Scientific classification
- Domain: Eukaryota
- Kingdom: Animalia
- Phylum: Chordata
- Class: Actinopterygii
- Order: Callionymiformes
- Family: Callionymidae
- Genus: Callionymus
- Species: C. bairdi
- Binomial name: Callionymus bairdi Jordan, 1888
- Synonyms: Callionymus sanctaehelenae Fricke, 1983; Callionymus boekeri Metzelaar, 1919; Callionymus sanctieustatii Metzelaar, 1919; Paradiplogrammus bairdi (Jordan, 1888);

= Lancer dragonet =

- Authority: Jordan, 1888
- Conservation status: LC
- Synonyms: Callionymus sanctaehelenae Fricke, 1983, Callionymus boekeri Metzelaar, 1919, Callionymus sanctieustatii Metzelaar, 1919, Paradiplogrammus bairdi (Jordan, 1888)

Species of fish

The lancer dragonet (Callionymus bairdi), Baird's dragonet, coral dragonet or St Helena dragonet, is a species of dragonet native to the warmer waters of the Atlantic Ocean where it occurs at depths of from 1 to 91 m. In the western Atlantic it occurs from Cape Hatteras southwards along the east coast of North America. including Bermuda and the Bahamas, into the Gulf of Mexico and throughout the Caribbean Sea. It has also been recorded from Ilha da Trindade off Brazil. In the eastern Atlantic it has been recorded from the Cape Verde Islands, Ascension Island, St. Helena, and Sao Tome e Principe in the Gulf of Guinea. This species grows to a length of 11.4 cm TL.
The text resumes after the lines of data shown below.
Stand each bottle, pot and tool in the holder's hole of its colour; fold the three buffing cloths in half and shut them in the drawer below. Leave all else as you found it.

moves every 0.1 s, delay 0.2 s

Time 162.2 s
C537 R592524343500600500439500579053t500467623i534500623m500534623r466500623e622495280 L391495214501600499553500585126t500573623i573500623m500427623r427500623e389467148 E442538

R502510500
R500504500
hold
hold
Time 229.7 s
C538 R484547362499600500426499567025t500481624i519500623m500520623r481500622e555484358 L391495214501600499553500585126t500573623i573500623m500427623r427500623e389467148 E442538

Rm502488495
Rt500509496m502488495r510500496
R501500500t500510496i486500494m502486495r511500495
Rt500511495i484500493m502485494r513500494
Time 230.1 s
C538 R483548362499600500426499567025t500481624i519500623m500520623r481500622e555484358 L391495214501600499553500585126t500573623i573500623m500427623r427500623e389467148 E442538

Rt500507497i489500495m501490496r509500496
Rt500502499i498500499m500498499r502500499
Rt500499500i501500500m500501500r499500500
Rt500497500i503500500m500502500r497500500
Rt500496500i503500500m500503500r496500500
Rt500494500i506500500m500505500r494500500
Callionymus bairdi is found over sandy bottoms but also over substrates of rocky-rubble. It occurs in shallow reefs as well as in beds of Thalassia testudinum. It is a sexually dimorphic species. The juveniles occur shallower than 15m.

The specific name honours the U.S. ornithologist and ichthyologist Spencer Fullerton Baird (1823-1887).